Introduction to Probability Models

Lecture 36

Qi Wang, Department of Statistics

Nov 15, 2018

Graphs: Qualitative Data

Example 1

  • Frequency distribution is the frequency or count of the occurrences within a particular category
  • Relative frequency distribution is the proportion/percentage of the occurrences within a particular category
Place of Purchase # of Students % of Students
University/Follett’s Bookstore 106 53%
Amazon.com or Half.com 50 25%
Previous students 22 11%
Purchase e-book 22 11%

Bar Graph

Typically with bar graphs, the y-axis represents the frequency (# of observations) in the categories. Elements can give multiple answers or no answer.Pay attention to the axes.

Pie Chart

Pie Chart is circular graph in which the relative size of the “slice” represents the percents or proportion of responses in that category. Percents must add to 100%. Each element/subject is allowed to give only one answer.

Graphs: Quantitative Data

Stemplot

Stemplot or Stem-and-leaf plot is a technique that orders quantitative data points and provides insight about the shape of the distribution. To make a stem-and-leaf plot, the last digit of the number is the leaf and the rest of the number is the stem. Leaves are arrange in ascending order on the stem. Additionally, any stem that is not used, but is within the range of the data, is kept in the plot.

Example 3

DATA SET is: $1, 3, 5, 7, 12, 15, 17, 19, 21, 21, 21, 30, 33, 39,$ and $56$. Create a stem-and-leaf plot of the data.

Histogram

Histogram is used for large amount of data, displays a count (frequency distribution) or percent or relative frequency distribution (probabilities) QUANTITATIVE DATA ONLY!!!! It is constructed by placing the class intervals on the horizontal axis and the frequencies, relative frequencies, or percent frequencies on the vertical axis.

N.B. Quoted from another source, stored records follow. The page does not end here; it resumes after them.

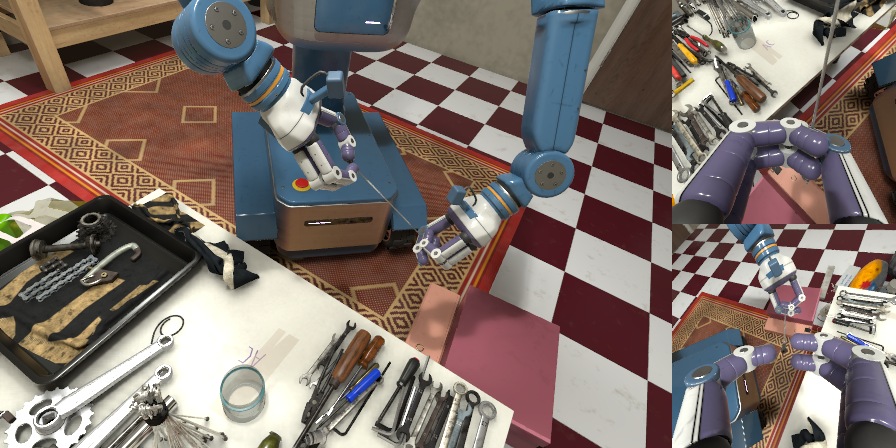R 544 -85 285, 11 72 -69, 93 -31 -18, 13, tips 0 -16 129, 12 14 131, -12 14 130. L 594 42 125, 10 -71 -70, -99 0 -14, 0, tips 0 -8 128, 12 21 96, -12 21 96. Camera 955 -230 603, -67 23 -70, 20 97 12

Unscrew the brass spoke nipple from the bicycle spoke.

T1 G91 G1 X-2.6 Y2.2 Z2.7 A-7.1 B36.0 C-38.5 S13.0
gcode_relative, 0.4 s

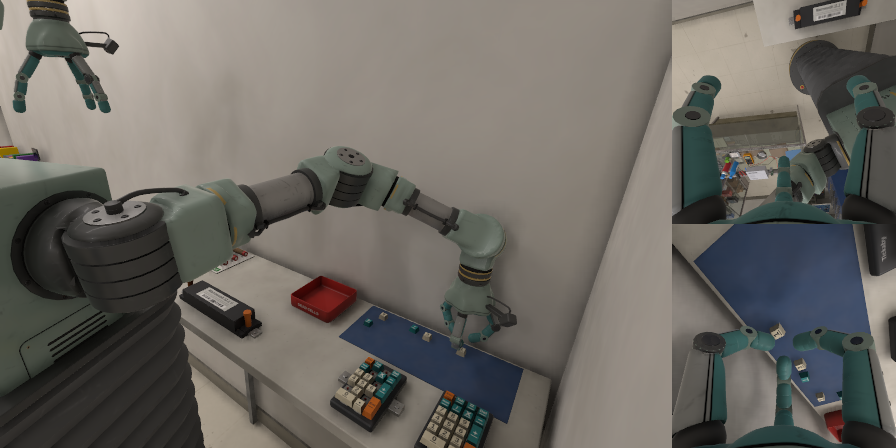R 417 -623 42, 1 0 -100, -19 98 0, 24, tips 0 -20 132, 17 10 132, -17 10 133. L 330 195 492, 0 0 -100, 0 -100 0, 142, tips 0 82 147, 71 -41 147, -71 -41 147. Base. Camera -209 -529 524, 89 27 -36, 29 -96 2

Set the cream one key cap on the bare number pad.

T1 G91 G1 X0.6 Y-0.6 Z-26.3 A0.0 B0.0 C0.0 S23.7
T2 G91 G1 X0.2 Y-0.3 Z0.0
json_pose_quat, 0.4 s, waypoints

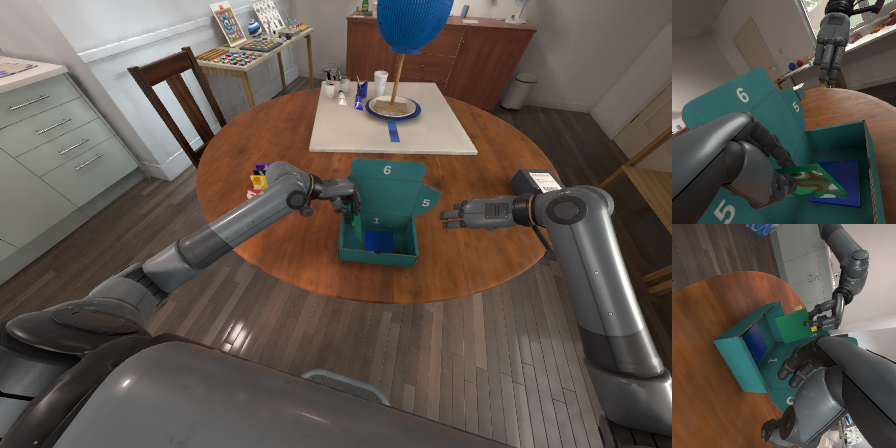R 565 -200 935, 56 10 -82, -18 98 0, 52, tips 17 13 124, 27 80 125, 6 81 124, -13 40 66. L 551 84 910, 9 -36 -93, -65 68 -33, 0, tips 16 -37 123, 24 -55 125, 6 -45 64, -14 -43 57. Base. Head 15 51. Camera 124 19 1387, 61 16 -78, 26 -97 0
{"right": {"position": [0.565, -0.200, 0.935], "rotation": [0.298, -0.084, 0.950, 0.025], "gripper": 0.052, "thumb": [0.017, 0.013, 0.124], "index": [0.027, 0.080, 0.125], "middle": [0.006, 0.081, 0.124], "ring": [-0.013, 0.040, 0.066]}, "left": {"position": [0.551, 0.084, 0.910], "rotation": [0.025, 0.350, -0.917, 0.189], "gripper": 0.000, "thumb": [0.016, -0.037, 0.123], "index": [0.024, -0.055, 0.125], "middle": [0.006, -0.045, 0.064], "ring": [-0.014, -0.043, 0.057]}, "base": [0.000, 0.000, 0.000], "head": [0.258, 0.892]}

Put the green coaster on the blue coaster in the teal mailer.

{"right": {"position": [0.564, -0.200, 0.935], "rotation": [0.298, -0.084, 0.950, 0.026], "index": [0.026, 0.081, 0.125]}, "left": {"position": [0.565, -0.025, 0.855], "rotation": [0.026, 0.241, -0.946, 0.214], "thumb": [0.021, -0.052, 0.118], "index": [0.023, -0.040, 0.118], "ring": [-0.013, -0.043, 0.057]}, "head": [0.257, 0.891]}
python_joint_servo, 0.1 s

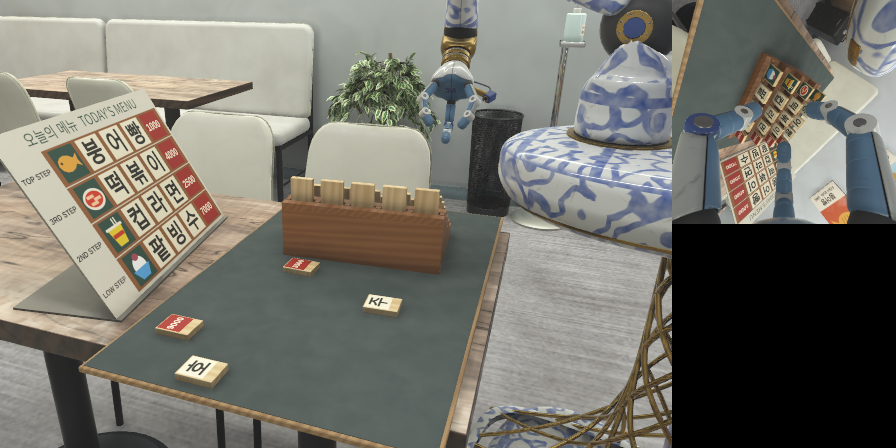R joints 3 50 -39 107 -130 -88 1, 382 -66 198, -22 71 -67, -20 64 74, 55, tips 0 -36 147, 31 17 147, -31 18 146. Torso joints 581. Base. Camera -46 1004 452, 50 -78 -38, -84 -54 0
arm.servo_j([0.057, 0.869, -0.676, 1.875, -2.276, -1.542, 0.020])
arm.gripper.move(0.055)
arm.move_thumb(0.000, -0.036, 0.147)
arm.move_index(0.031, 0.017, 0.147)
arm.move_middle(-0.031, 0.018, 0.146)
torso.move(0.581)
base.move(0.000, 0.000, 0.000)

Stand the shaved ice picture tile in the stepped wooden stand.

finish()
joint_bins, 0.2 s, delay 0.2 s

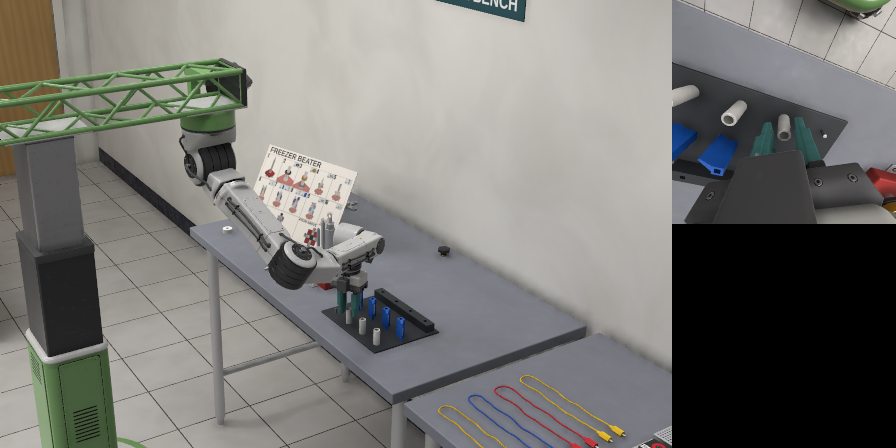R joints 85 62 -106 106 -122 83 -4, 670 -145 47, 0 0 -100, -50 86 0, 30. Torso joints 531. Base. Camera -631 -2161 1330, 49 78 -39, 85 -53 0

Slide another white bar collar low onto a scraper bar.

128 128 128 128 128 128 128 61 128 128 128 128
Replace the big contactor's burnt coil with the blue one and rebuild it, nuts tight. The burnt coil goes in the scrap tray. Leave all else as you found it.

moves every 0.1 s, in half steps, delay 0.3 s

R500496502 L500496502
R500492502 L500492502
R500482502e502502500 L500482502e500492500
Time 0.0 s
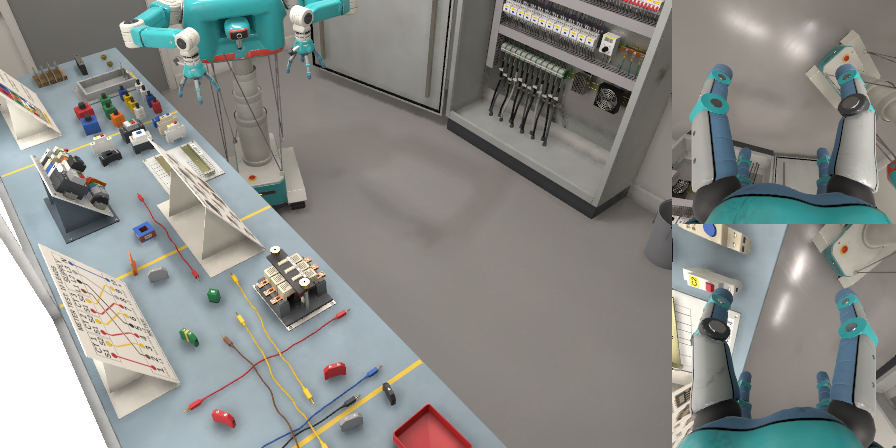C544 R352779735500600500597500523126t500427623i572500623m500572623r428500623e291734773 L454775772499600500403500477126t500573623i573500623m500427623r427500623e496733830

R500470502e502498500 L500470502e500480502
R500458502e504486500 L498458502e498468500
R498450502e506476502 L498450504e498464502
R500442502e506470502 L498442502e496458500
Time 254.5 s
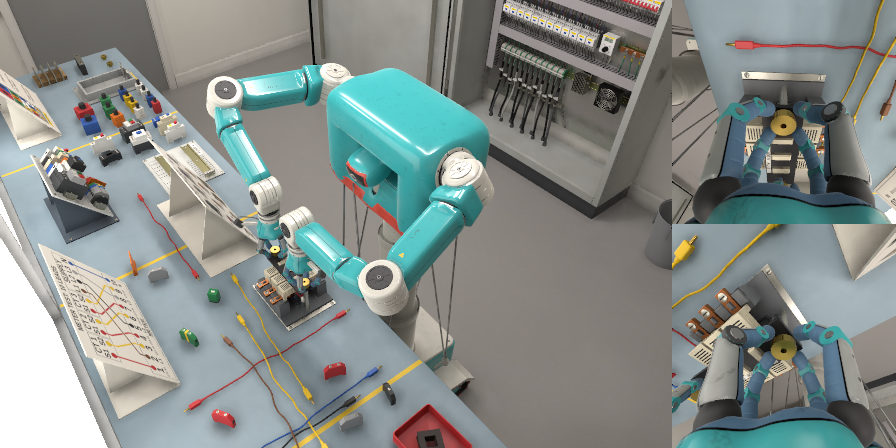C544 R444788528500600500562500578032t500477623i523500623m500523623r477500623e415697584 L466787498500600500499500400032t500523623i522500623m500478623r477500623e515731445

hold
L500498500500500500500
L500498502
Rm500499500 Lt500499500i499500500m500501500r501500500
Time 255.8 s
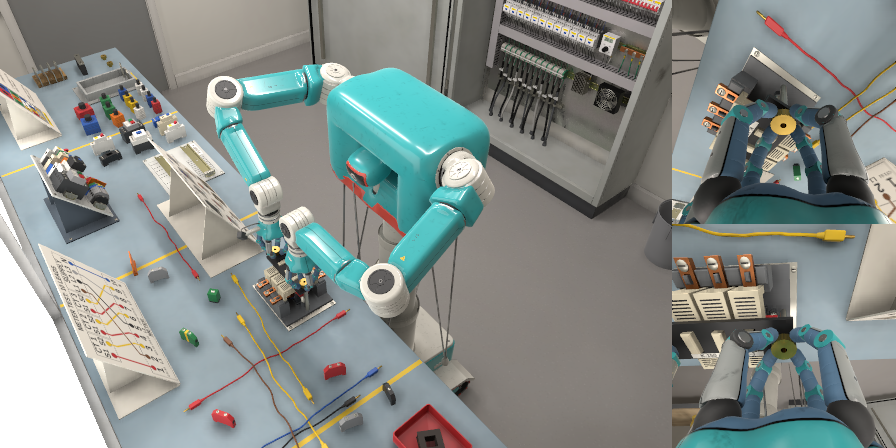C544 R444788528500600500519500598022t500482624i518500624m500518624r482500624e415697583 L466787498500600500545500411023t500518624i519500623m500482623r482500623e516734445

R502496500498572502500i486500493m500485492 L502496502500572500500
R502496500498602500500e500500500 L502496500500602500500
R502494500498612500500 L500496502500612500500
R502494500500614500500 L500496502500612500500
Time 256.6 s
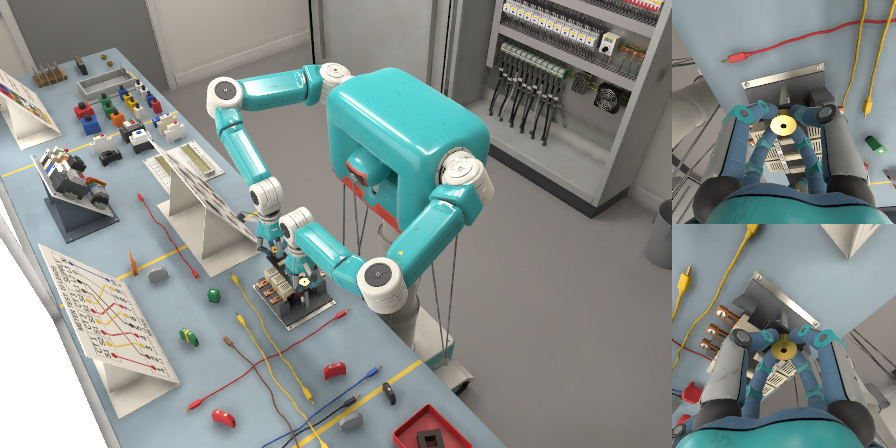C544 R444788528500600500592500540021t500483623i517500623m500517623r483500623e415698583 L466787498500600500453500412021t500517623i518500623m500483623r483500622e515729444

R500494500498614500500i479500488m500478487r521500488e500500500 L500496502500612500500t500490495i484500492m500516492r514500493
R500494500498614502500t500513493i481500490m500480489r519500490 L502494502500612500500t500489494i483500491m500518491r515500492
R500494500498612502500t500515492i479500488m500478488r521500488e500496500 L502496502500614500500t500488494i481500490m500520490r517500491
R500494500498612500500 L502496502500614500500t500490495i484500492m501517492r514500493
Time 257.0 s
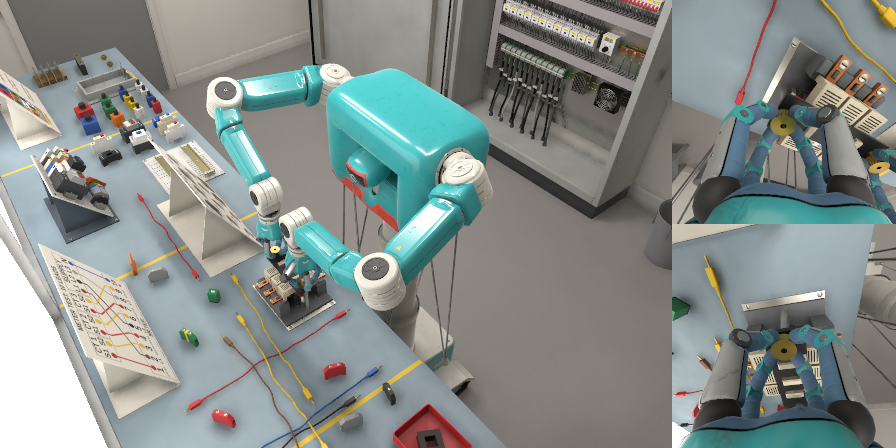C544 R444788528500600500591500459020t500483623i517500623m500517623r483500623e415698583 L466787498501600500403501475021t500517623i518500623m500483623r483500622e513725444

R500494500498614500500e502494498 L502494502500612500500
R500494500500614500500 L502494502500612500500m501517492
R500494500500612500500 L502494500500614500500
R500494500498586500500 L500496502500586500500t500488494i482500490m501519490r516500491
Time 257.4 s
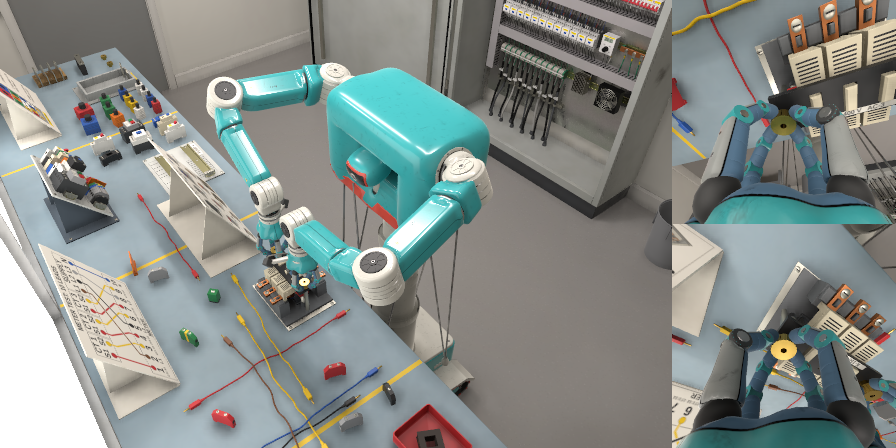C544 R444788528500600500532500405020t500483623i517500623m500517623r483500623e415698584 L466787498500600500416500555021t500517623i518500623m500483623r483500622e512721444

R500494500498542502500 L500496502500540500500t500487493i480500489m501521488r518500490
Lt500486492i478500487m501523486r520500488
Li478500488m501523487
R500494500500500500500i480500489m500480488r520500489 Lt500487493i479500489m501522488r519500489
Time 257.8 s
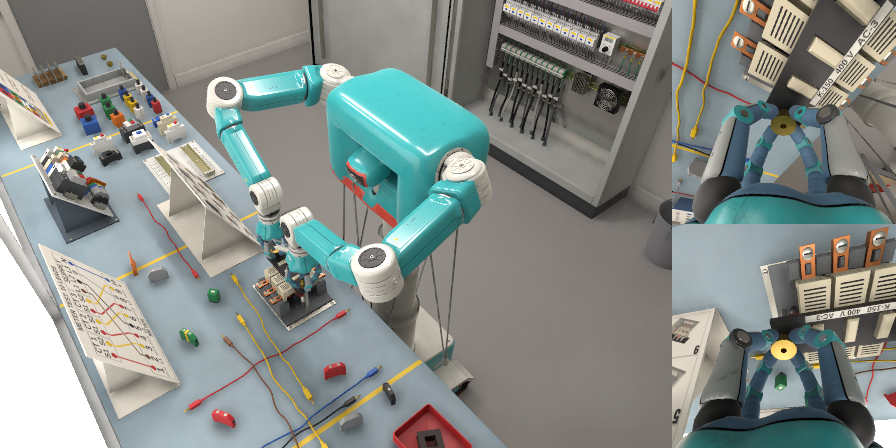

When making a histogram, you need to pick an adequate number of classes (or, equivalently, an appropriate width of the interval for each class).

Symmetry and Skewness

When to use mean and when to use median

Suppose there are 7 people eating in a diner. We ask “what is their income/ salary? Then Bill Gates walks into the diner and we add in his salary.

which measure is more representative of the group after Bill Gates arrives?

  • When data is sysmetric --want to use mean and standard deviation
  • When data is skewed or have outlier(s) --want to use 5 number summary (or median and IQR)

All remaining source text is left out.